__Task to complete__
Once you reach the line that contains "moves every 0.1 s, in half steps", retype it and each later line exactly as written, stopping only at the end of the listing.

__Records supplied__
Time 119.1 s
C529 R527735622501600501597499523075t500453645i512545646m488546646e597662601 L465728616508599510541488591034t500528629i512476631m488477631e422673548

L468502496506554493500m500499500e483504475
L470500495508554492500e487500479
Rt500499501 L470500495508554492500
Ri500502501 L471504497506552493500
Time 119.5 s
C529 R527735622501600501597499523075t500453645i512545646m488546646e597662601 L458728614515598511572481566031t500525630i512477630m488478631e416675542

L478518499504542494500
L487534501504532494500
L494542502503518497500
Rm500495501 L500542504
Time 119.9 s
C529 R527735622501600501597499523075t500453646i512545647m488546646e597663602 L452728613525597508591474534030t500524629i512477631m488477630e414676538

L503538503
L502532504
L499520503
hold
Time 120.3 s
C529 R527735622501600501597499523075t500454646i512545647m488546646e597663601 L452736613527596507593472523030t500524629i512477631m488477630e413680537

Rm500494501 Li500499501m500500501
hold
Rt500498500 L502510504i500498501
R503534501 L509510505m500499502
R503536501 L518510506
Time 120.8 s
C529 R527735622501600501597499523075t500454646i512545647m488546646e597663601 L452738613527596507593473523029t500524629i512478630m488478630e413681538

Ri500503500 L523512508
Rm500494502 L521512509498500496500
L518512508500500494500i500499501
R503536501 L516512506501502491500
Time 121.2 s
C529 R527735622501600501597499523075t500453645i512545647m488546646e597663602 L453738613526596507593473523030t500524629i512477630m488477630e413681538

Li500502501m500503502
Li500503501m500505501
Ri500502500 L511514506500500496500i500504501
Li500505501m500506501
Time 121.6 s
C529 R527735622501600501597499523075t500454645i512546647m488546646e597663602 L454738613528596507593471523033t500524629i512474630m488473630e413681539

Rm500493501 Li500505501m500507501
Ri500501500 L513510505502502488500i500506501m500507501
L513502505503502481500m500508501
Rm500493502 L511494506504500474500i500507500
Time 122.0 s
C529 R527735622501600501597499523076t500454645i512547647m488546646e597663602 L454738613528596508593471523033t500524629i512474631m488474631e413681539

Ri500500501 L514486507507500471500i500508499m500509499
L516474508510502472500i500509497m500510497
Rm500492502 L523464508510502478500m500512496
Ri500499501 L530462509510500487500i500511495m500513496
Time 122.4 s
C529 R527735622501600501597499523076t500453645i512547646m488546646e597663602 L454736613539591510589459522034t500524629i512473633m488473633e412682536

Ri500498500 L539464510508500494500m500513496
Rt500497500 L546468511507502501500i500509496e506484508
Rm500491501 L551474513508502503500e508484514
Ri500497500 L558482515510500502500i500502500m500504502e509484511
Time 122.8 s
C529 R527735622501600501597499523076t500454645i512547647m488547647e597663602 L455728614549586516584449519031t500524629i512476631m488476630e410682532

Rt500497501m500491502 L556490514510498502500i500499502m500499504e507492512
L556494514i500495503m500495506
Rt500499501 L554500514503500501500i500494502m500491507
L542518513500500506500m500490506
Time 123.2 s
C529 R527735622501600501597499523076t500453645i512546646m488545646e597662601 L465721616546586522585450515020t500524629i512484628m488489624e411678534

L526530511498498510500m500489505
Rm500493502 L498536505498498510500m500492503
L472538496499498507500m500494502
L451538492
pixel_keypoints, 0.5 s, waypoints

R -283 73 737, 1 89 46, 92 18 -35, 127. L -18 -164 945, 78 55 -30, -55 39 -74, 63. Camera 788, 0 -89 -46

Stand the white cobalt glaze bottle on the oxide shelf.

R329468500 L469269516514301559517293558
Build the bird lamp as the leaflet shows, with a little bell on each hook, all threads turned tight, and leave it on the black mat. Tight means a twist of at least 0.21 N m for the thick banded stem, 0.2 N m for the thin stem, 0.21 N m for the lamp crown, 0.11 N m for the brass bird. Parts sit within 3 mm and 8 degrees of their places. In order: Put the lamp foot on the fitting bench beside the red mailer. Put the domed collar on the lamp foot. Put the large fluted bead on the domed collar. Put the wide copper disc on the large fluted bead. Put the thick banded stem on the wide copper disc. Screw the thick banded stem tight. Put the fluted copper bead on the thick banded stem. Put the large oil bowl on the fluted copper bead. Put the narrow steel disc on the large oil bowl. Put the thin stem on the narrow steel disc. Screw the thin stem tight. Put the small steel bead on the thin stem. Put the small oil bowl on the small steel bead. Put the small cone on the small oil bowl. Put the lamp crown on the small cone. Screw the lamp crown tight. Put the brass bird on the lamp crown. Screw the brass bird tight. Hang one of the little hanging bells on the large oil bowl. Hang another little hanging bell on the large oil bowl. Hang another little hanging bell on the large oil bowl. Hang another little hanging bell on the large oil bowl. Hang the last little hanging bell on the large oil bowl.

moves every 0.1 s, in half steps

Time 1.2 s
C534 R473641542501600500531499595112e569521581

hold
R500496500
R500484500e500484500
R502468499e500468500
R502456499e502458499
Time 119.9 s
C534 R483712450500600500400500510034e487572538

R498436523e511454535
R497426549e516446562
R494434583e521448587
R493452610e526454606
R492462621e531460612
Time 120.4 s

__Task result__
moves every 0.1 s, in half steps

Time 1.2 s
C534 R473641542501600500531499595112e569521581

hold
R500496500
R500484500e500484500
R502468499e500468500
R502456499e502458499
Time 119.9 s
C534 R483712450500600500400500510034e487572538

R498436523e511454535
R497426549e516446562
R494434583e521448587
R493452610e526454606
R492462621e531460612
Time 120.4 s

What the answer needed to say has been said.